Optical Anisotropy of Quantum Disks in the External Static Magnetic Field

We show how to compute the optical functions (the complex magneto-susceptibility, dielectric function, magneto-reflection and ellipsometric spectra) for semiconductor quantum disks exposed to a uniform magnetic field in the growth direction, including the excitonic effects. The optical response is calculated for an oblique incidence of the propagating electromagnetic wave and for input waves with different polarization. The method uses the microscopic calculation of nanostructure excitonic wave functions and energy levels, and the macroscopic real density matrix approach to compute the electromagnetic fields and susceptibilities.
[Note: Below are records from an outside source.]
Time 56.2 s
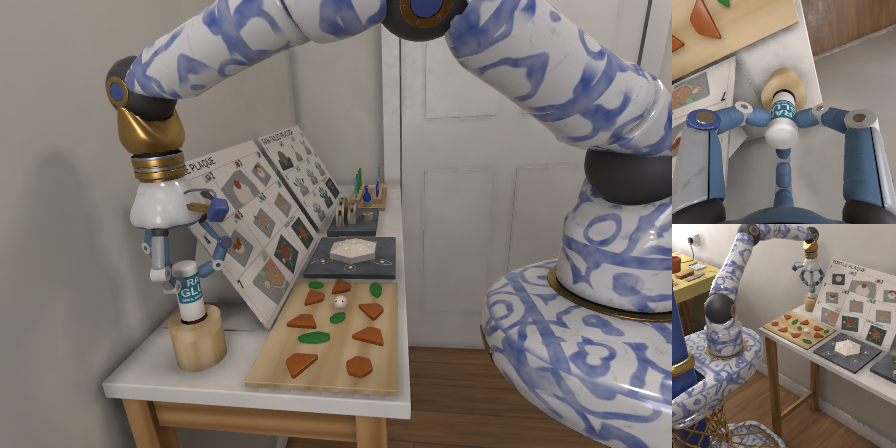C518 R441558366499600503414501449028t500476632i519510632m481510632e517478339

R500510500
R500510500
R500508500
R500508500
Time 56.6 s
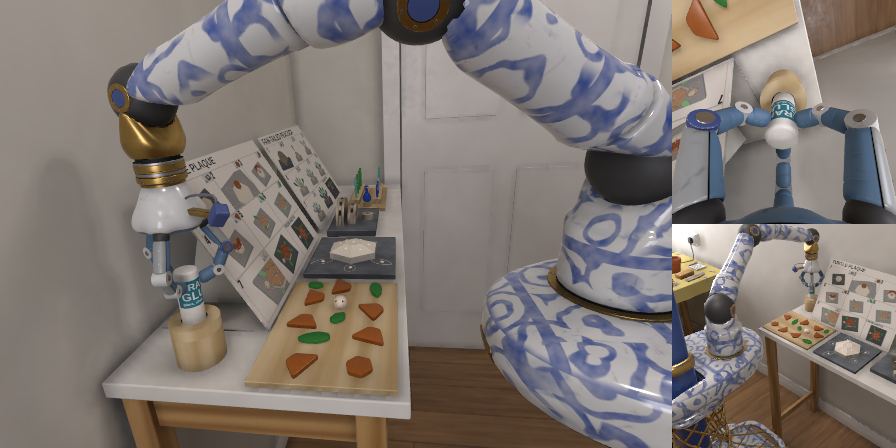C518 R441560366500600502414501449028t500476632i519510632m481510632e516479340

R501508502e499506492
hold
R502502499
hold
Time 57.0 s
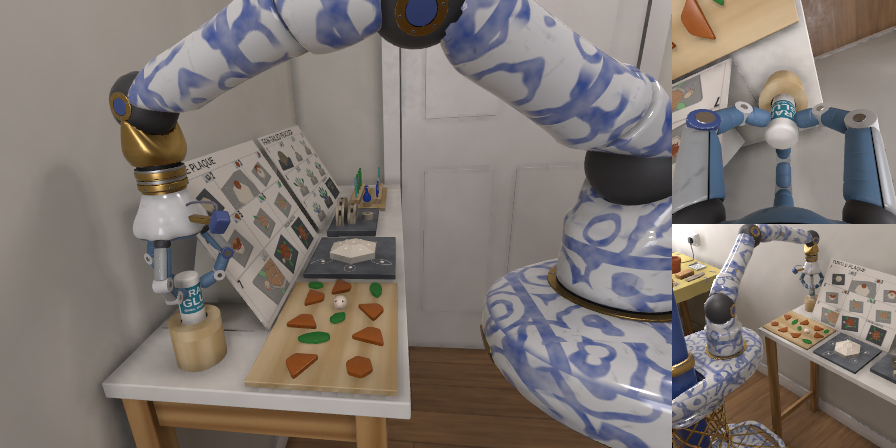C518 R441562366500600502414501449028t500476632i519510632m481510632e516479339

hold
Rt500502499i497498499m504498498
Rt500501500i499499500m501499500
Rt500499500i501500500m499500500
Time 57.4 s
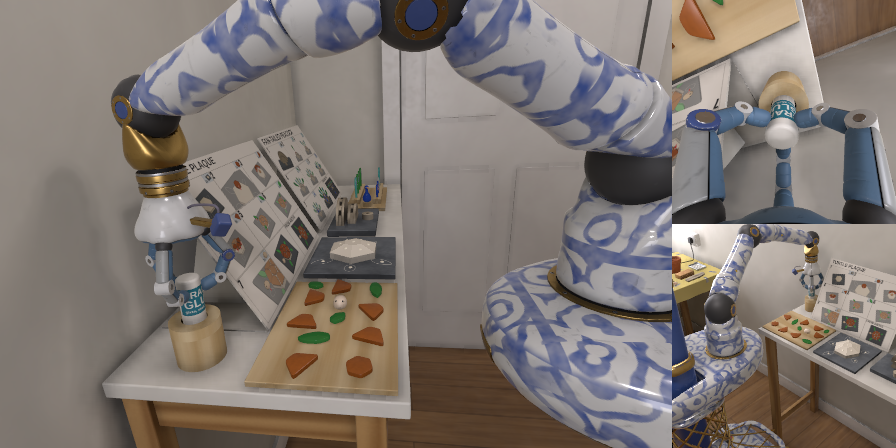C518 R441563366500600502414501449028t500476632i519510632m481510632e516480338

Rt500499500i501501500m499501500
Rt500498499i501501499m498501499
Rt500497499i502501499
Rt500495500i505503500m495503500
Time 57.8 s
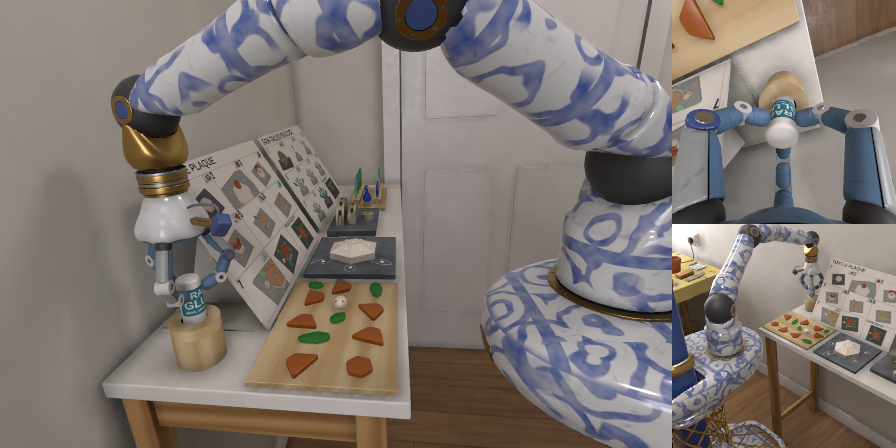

The electron-hole screened Coulomb potential is adapted and the valence band structure is taken into account in the cylindrical approximation, thus separating light- and heavy-hole motions. The novelty of our approach is that the solution is obtained in terms of known one-particle electron and hole eigenfunctions, since, in the considered nanostructure due to confinement effects accompanied by the e-h Coulomb interaction, the separation of the relative- and center-of-mass motion is not possible. We obtain both the eigenvalues and the eigenfunctions. The convergence of the proposed method is examined. We calculate the magnetooptical functions, including the optical Stokes parameters and ellipsometric functions for the case of oblique incidence. Numerical calculations were performed for InAs (disk)/ GaAs (barrier) disks. A good agreement with experiments was obtained.